Formation of ISOs is thought to be a crucial step in restructuring the North American power market and for driving the transition to customer choice. Ideally, ISOs would direct "traffic" on regional transmission grids, ensure reliability, and conduct long-term capacity planning. (Most popular analogy is to air traffic controllers). ISOs also are intended to ensure non-discriminatory access to regional transmission capacity (preventing utilities that own both generation and transmission from favoring themselves). A third function of the ideal ISO would be to set a single grid-wide transmission tariff in order to alleviate the potential stacking of transmission charges from one utility system to the next. (This latter function is especially important to end users as it opens the field of potential suppliers under competition).

Immediately following the Midwest filing, ELCON--a trade association representing 36 large industrial users of electricity--released a statement applauding the action. "ELCON has long supported the formation of large regional ISOs, and views this filing as an important first step for establishing a viable ISO." What's more, "ELCON strongly urges all transmission-owning utilities in the affected Midwestern regional reliability councils to join and support this effort."

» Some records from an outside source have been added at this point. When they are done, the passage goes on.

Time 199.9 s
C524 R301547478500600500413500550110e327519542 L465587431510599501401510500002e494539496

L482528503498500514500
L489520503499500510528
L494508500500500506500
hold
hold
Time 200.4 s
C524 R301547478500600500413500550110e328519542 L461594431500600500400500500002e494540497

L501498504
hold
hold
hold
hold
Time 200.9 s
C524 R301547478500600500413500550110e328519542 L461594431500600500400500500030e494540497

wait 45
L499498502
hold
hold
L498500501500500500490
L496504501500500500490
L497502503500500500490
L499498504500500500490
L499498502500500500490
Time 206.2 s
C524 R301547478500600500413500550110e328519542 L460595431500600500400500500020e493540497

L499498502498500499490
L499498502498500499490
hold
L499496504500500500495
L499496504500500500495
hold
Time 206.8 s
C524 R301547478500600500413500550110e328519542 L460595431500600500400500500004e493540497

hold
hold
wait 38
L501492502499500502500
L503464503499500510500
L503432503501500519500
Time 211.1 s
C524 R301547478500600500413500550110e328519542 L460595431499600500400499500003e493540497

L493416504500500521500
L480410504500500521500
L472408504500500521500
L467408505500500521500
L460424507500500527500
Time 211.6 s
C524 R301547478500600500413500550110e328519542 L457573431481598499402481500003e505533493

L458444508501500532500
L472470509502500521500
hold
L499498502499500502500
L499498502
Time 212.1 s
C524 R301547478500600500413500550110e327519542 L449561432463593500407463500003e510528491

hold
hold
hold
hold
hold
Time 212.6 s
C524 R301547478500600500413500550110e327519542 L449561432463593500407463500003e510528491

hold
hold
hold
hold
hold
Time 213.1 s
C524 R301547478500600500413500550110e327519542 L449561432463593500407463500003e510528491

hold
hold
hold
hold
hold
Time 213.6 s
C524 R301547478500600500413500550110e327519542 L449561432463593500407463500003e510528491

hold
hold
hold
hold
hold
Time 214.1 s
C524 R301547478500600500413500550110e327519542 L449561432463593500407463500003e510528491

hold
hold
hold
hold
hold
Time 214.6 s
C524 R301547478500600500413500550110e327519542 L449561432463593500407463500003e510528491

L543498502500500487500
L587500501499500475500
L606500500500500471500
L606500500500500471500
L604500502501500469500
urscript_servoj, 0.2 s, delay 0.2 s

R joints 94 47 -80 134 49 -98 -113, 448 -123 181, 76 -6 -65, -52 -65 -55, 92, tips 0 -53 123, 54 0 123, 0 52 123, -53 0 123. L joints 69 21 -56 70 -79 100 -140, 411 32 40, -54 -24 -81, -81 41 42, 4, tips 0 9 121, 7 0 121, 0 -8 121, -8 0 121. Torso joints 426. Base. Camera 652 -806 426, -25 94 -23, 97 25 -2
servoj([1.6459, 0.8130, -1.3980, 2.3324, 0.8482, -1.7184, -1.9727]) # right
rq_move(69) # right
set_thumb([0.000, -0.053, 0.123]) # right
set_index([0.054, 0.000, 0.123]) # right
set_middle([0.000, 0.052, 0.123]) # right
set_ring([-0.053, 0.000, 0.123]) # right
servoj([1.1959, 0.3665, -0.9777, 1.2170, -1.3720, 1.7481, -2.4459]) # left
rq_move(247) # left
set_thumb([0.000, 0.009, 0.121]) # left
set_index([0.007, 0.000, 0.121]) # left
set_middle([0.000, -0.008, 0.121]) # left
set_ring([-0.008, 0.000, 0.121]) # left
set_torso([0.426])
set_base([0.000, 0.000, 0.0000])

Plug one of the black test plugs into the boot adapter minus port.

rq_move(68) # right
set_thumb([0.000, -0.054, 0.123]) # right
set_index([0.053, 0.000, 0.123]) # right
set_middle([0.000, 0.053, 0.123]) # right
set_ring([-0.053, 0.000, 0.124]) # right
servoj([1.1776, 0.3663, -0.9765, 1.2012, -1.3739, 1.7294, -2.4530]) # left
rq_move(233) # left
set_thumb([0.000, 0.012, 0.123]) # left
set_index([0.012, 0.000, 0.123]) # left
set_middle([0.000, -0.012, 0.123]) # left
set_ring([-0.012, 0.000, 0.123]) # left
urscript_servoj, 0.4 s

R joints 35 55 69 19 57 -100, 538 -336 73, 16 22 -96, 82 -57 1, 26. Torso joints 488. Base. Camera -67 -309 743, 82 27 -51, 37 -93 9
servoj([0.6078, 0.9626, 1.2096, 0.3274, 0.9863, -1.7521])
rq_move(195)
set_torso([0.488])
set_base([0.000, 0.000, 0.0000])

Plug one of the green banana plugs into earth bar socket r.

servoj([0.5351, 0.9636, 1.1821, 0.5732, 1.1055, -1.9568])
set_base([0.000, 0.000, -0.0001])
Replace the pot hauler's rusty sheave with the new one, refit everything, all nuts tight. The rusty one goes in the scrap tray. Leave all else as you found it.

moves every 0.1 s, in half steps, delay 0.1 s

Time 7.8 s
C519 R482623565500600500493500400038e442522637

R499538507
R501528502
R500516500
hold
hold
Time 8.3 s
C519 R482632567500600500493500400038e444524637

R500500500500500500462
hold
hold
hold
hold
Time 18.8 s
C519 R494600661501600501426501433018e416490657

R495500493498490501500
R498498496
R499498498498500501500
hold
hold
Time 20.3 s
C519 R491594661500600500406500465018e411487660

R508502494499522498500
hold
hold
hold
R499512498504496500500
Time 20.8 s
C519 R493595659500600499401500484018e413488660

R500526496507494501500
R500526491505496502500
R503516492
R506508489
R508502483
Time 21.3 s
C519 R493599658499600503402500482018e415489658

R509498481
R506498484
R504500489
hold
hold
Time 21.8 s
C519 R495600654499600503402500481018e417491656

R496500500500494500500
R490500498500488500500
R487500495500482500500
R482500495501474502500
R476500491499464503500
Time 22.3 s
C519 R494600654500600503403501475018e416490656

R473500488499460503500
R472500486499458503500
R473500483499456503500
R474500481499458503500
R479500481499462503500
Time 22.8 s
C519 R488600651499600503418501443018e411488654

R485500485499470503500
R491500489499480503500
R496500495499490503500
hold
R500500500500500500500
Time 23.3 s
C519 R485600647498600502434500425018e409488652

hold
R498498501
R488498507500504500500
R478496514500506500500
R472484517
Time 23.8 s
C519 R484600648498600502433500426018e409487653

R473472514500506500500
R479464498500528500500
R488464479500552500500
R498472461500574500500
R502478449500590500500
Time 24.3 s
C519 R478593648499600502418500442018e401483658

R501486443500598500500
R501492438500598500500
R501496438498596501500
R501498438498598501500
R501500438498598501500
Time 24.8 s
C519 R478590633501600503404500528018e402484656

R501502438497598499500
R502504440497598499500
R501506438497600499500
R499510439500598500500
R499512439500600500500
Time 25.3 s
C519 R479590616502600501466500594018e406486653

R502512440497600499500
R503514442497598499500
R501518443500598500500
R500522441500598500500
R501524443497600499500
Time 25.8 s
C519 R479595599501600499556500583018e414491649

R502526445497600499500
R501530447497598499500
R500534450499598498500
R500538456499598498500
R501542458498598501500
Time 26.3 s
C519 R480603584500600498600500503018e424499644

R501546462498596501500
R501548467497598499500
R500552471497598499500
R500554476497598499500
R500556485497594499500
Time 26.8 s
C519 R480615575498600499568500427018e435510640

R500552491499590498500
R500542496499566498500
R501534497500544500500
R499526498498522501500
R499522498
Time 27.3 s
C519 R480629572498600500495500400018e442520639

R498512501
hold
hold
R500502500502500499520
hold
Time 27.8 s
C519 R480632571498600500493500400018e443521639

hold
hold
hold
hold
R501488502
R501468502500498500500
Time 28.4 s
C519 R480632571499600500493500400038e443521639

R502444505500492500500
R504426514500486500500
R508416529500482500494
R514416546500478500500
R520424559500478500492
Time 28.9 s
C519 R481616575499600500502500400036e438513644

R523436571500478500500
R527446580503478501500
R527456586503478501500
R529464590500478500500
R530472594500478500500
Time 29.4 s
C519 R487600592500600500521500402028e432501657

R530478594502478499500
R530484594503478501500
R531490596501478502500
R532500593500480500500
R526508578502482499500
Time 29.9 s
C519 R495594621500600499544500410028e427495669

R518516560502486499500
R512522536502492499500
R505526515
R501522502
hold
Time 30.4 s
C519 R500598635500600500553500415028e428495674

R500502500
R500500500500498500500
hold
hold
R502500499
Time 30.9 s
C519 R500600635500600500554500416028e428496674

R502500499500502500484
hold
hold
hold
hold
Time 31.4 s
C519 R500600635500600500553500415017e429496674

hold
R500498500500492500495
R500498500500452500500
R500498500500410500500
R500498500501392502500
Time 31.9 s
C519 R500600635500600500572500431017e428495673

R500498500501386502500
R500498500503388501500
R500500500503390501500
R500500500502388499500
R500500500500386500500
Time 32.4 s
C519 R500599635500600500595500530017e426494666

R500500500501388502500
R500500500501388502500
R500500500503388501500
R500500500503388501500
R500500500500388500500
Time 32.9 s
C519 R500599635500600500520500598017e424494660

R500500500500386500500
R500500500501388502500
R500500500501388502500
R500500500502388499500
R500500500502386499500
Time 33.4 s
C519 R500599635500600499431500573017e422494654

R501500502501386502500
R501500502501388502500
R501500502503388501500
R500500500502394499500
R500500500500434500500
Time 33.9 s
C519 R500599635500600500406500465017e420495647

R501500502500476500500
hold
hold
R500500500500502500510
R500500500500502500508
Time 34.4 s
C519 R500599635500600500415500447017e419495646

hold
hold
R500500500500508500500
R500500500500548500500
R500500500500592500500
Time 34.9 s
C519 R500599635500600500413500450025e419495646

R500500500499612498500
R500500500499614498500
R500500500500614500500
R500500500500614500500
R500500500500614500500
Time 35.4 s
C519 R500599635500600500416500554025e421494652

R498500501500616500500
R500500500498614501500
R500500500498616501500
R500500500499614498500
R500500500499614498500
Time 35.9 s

ELCON executive director, John Anderson, said: "For a truly competitive electricity market to develop in the Midwest, it is important that all the transmission-owning utilities in the affected area participate in this ISO. Through willing participation in this ISO, they will help promote greater competition and economic growth in the Midwest."

Utilities included in the filing are: Ameren, Cinergy, Commonwealth Edison, Hoosier Energy, Illinois Power, Kentucky Utilities, Louisville Gas & Electric, Wabash Valley Power, and Wisconsin Electric.

Another 11-member group--FirstEnergy's Ohio Edison, The Illuminating Company, Pennsylvania Power Company, and Toledo Edison, plus Consumers Energy, Detroit Edison, Duquesne Light, Virginia Power and the Allegheny Power companies--Monongahela Power, Potomac Edison, and West Penn Power--recently announced its investigation of a similar plan.